You can run `$INSTALL_DIR/bin/native-platform-test` to run the test application.

# Releasing

1. Check the version number in `build.gradle`.
2. Create a tag and push.
3. Build each variant:
    1. Checkout tag.
    2. `./gradlew clean :test :uploadJni -Prelease -PartifactoryUserName=<> -PartifactoryPassword=<>`
    * OS X universal
    * Linux i386, using Ubunutu 8.04
    * Linux amd64, using Ubunutu 8.04
    * Windows x86, using VC++ 2010
    * Windows x64
4. Build Java library and test app:
    1. Checkout tag.
    2. `./gradlew clean :test :uploadArchives testApp:uploadArchives -Prelease -PartifactoryUserName=<> -PartifactoryPassword=<>`
5. Checkout master
6. Increment version number in `build.gradle` and this readme.

## Testing

* Test on IBM JVM.
* Test on Java 5, 6, 7.
* Test on Windows 7, Windows XP

## TODO

### Fixes

* Posix: allow terminal to be detected when ncurses cannot be loaded
* Windows: fix detection of shared drive under VMWare fusion and Windows XP
* Windows: restore std handles after launching child process
* Linux: detect remote filesystems.
* Solaris: fix unicode file name handling.
* Solaris: fail for unsupported architecture.
* Solaris: build 32 bit and 64 bit libraries.
* Freebsd: finish port.
* Freebsd: fail for unsupported architecture.
* Freebsd: build 32 bit and 64 bit libraries.

### Improvements

* Use wchar_to_java() for windows system and file system info.
* Test network file systems on Mac, Linux, Windows
* Test mount points on Windows
* Cache class, method and field lookups
* Change readLink() implementation so that it does not need to NULL terminate the encoded content
* Don't use NewStringUTF() anywhere
* Use iconv() to convert from C char string to UTF-16 when converting from C char string to Java String.
* Support for cygwin terminal
* Use TERM=xtermc instead of TERM=xterm on Solaris.
* Add diagnostics for terminal.
* Version each native interface separately.
* String names for errno values.
* Split into multiple projects.
* Convert to c.
* Use fully decomposed form for unicode file names on hfs+ filesystems.
* Extend FileSystem to deal with removable media.
* Add a method to Terminal that returns a PrintStream that can be used to write to the terminal, regardless of what
  System.out/System.err point to.
* Add a Terminal implementation that uses ANSI control codes.
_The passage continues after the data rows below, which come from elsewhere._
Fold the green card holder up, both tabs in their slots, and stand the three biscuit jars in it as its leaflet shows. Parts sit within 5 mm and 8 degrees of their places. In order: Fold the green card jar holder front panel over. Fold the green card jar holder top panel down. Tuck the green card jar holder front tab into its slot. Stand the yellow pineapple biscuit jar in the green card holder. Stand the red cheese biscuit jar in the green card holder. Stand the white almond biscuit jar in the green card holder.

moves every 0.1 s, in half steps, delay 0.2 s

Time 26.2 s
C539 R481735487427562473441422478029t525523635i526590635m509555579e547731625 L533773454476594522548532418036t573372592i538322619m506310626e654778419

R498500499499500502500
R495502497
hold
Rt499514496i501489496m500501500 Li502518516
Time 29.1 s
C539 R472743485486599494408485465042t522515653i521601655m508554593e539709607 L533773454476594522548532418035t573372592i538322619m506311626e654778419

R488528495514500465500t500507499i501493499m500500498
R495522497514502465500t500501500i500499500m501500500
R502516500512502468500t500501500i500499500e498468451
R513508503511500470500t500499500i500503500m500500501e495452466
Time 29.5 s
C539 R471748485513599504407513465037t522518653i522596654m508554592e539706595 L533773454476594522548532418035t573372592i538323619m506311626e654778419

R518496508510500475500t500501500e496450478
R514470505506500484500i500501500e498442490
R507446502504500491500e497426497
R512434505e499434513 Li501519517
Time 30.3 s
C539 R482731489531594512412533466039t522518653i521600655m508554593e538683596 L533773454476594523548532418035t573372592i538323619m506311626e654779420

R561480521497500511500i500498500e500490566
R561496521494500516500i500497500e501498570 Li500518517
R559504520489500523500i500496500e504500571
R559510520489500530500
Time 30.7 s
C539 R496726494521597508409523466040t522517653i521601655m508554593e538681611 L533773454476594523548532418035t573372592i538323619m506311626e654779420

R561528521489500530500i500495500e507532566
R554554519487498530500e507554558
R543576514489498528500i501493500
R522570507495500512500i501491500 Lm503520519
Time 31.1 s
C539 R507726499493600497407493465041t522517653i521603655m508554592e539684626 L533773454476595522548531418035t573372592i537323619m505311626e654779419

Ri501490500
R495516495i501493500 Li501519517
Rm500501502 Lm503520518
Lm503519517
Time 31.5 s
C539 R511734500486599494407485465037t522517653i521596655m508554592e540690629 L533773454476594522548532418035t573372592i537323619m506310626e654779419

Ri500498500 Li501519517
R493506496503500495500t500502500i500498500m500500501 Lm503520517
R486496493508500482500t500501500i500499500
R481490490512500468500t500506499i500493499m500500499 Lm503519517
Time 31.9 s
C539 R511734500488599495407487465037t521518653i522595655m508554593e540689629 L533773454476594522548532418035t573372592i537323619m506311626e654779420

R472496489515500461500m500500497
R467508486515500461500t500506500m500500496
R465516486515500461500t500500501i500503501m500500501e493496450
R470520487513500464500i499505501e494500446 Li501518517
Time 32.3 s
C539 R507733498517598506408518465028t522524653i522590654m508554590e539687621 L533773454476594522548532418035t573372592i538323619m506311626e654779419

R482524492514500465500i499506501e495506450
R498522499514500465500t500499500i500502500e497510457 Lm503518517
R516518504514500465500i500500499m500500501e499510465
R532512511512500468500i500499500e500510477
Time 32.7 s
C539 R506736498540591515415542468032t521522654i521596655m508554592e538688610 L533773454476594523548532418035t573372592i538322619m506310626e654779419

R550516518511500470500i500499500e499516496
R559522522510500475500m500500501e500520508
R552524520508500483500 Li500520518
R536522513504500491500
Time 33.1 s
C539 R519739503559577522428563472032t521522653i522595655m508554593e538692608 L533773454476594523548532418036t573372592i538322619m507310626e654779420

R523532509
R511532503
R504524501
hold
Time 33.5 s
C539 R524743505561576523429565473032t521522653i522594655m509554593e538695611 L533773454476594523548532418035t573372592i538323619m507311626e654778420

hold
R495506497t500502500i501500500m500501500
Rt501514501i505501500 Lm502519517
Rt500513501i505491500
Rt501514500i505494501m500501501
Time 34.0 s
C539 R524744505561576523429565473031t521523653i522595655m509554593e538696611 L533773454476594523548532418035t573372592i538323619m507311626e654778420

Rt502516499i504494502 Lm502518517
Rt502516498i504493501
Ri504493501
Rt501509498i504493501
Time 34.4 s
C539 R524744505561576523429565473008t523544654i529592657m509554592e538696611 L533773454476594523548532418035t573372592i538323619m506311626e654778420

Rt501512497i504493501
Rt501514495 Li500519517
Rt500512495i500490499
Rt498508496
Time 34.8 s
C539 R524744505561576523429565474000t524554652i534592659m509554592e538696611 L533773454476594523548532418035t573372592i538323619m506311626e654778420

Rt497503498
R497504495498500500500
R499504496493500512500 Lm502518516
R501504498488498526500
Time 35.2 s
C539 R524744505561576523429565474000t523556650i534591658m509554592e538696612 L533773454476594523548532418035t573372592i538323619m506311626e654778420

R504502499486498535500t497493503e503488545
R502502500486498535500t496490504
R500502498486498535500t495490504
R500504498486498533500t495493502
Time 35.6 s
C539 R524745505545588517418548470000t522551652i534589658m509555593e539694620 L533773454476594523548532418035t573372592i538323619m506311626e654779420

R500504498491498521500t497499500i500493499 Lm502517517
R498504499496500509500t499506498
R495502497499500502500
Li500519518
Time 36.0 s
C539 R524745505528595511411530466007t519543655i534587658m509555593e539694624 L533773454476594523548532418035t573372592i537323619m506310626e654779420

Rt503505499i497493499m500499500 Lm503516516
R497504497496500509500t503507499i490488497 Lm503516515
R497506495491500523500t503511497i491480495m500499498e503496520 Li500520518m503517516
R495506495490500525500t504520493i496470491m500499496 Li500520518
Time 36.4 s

Use this on UNIX platforms when TERM != 'dumb' and
  libncurses cannot be loaded.
* Add a method to Terminal that indicates whether the cursor wraps to the next line when a character is written to the
  rightmost character position.
* Check for null parameters.

### Ideas

* Expose platform-specific HTTP proxy configuration. Query registry on windows to determine IE settings.
* Expose native named semaphores, mutexes and condition variables (CreateMutex, CreateSemaphore, CreateEvent, semget, sem_open, etc).
* Expose information about network interfaces.
* Fire events when filesystems or network interfaces change in some way.
* Fire events when terminal size changes.
* Fire events when files change.
* Expose system keystores and authentication services.
* Expose a mechanism for generating a temporary directory.